Tech

Reddit to Update Web Standard to Prevent Automated Data Scraping Amid AI Startup Concerns

Reddit updates its web standard to block automated data scraping from its website, aiming to prevent AI startups from bypassing the rule to gather content for their systems.

Nitish Verma

26 Jun 2024 02:55 EST

New Update

Social media giant Reddit has announced that it will update its web standard to block automated data scraping from its website, a move aimed at preventing AI startups from bypassing the rule to gather content for their systems. This decision comes at a time when artificial intelligence firms have been accused of plagiarizing content from publishers to create AI-generated summaries without giving credit or asking for permission.

The update will focus on the Robots Exclusion Protocol, or "robots.txt," a widely accepted standard meant to determine which parts of a site are allowed to be crawled. Reddit will also maintain rate-limiting, a technique used to control the number of requests from one particular entity, and will block unknown bots and crawlers from data scraping on its website.

Why it Matters : The move is significant, as it sets a precedent for other websites to follow in protecting their content from AI firms that bypass web standards to gather data. This update will help prevent the misuse of public content and ensure that AI companies abide by Reddit's terms and policies.

In recent weeks, there have been reports of AI companies circumventing the web standard to scrape publisher sites. A letter to publishers by the content licensing startup TollBit said that several AI firms were bypassing the rule to gather content. This follows a Wired investigation that found AI search startup Perplexity likely bypassed efforts to block its web crawler via robots.txt.

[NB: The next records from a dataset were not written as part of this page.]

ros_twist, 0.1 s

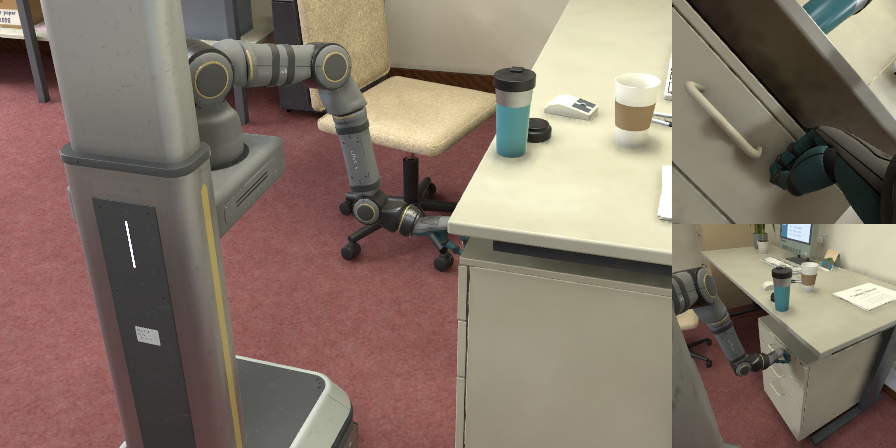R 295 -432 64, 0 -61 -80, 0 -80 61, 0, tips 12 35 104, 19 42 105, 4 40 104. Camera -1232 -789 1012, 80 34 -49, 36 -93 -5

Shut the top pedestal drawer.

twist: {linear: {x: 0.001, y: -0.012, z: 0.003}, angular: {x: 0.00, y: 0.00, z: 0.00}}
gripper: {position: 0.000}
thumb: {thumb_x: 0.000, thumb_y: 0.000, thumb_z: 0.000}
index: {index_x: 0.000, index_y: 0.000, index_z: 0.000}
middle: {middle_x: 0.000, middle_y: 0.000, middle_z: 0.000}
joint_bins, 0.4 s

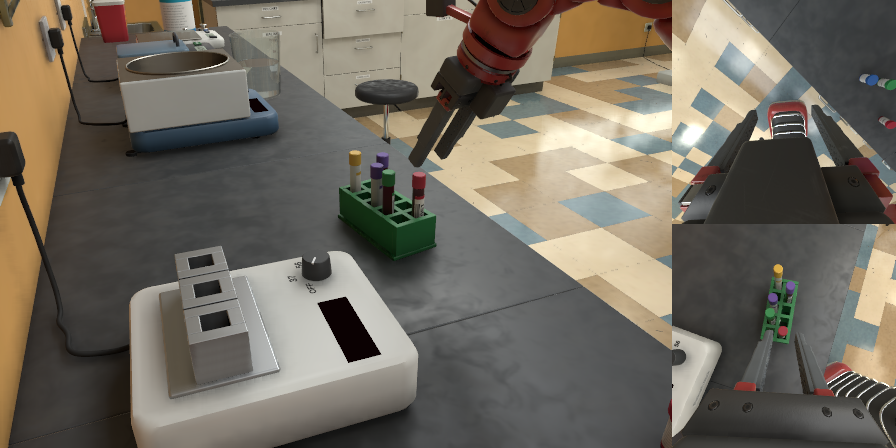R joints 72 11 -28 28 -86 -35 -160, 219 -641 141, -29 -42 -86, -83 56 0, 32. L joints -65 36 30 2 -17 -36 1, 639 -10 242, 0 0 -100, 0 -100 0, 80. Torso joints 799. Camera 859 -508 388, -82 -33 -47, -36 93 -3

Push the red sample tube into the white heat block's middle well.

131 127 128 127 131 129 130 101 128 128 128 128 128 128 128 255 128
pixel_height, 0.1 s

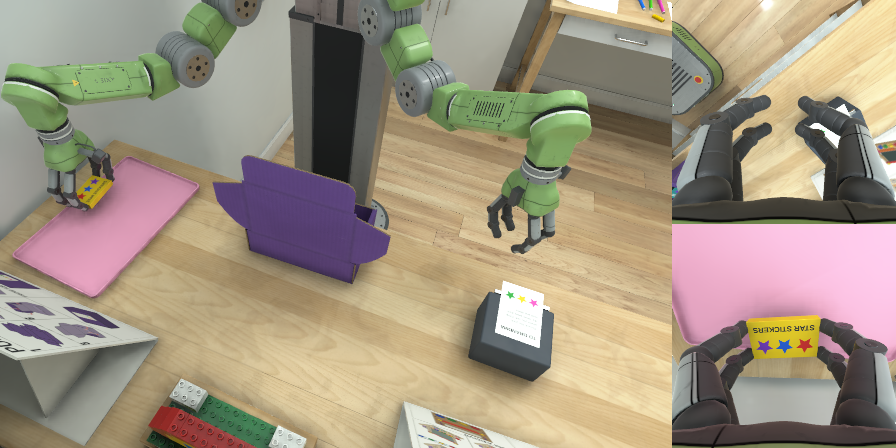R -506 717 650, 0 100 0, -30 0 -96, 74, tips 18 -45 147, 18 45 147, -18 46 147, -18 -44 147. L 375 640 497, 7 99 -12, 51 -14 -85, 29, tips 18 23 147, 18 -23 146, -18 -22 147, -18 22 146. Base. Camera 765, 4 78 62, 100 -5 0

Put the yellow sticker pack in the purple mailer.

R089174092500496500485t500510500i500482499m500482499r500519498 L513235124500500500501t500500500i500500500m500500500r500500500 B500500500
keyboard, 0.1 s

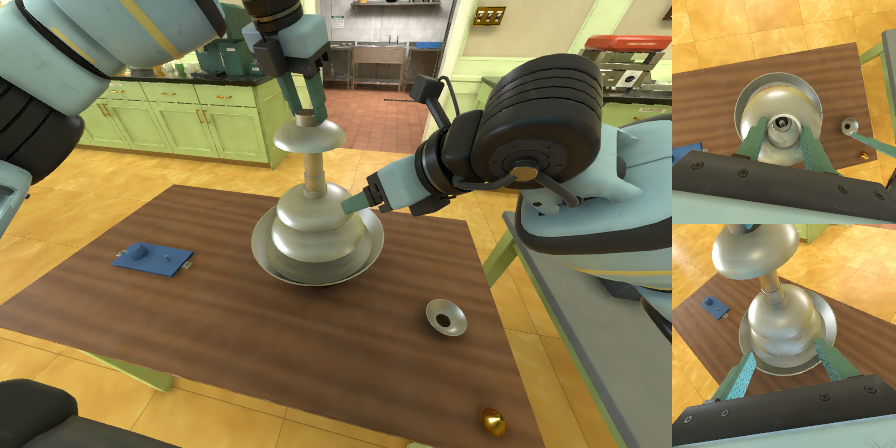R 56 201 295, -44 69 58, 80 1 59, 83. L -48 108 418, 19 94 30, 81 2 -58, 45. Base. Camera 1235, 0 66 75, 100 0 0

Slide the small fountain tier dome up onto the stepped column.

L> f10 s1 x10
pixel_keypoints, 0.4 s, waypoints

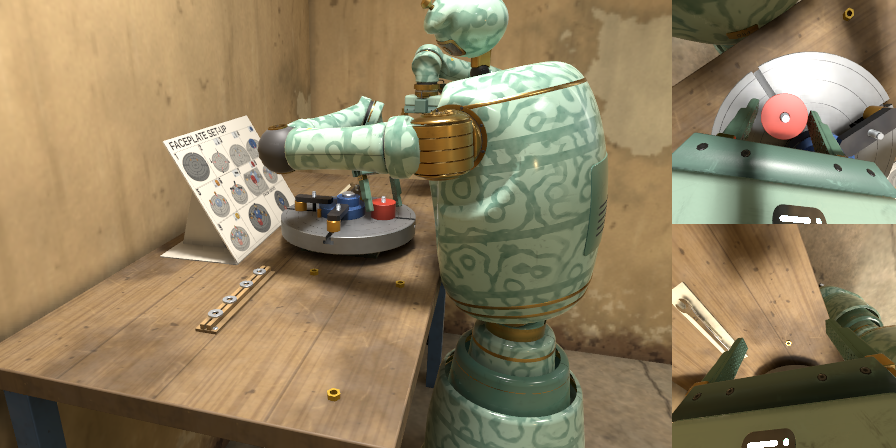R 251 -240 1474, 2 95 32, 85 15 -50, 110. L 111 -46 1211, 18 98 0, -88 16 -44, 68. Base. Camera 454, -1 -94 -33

Earlier in June, business media publisher Forbes accused Perplexity of plagiarizing its investigative stories for use in generative AI systems without giving credit. Reddit's update aims to prevent such instances of content misuse and ensure that AI companies respect the website's terms and policies.

Key Takeaways :

Reddit updates its web standard to block automated data scraping from its website.
The move aims to prevent AI startups from bypassing the rule to gather content for their systems.
Reddit will update its Robots Exclusion Protocol and maintain rate-limiting to control data scraping.
The update sets a precedent for other websites to protect their content from AI firms.
Reddit's move is a significant step in preventing the misuse of public content and ensuring AI companies respect website terms and policies.